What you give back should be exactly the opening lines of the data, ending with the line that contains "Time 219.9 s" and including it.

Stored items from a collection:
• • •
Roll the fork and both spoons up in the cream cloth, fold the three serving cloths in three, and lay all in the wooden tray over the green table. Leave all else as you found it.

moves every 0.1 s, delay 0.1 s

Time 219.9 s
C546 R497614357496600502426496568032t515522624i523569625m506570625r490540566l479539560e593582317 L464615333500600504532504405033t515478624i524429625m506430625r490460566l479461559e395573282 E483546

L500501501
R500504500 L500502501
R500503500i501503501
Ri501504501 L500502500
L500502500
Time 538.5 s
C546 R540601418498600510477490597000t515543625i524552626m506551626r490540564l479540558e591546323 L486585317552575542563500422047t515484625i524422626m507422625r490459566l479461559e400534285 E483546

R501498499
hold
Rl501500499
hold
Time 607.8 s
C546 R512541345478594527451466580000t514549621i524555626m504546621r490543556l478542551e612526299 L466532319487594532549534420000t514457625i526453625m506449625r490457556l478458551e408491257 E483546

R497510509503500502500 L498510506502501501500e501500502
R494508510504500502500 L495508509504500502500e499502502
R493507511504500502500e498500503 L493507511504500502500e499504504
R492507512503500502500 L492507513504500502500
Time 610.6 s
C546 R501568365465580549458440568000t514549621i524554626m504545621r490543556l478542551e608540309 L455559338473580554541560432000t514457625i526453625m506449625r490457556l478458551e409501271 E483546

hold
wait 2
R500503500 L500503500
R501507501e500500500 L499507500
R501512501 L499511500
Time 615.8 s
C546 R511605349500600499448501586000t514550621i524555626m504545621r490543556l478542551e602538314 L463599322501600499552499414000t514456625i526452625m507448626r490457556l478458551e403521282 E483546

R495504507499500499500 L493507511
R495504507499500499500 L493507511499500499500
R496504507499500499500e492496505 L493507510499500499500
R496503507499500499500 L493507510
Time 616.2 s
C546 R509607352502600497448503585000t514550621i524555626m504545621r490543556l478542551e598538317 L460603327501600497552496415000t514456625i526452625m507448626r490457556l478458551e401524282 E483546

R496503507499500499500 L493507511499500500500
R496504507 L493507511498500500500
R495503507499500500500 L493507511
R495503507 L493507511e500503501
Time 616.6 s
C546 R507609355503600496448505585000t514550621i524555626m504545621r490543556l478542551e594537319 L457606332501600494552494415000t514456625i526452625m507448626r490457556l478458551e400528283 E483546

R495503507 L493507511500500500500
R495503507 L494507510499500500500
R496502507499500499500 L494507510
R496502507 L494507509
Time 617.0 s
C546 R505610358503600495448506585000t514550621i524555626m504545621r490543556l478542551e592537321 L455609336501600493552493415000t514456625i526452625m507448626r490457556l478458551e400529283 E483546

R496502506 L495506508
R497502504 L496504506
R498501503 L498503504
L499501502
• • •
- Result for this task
Roll the fork and both spoons up in the cream cloth, fold the three serving cloths in three, and lay all in the wooden tray over the green table. Leave all else as you found it.

moves every 0.1 s, delay 0.1 s

Time 219.9 s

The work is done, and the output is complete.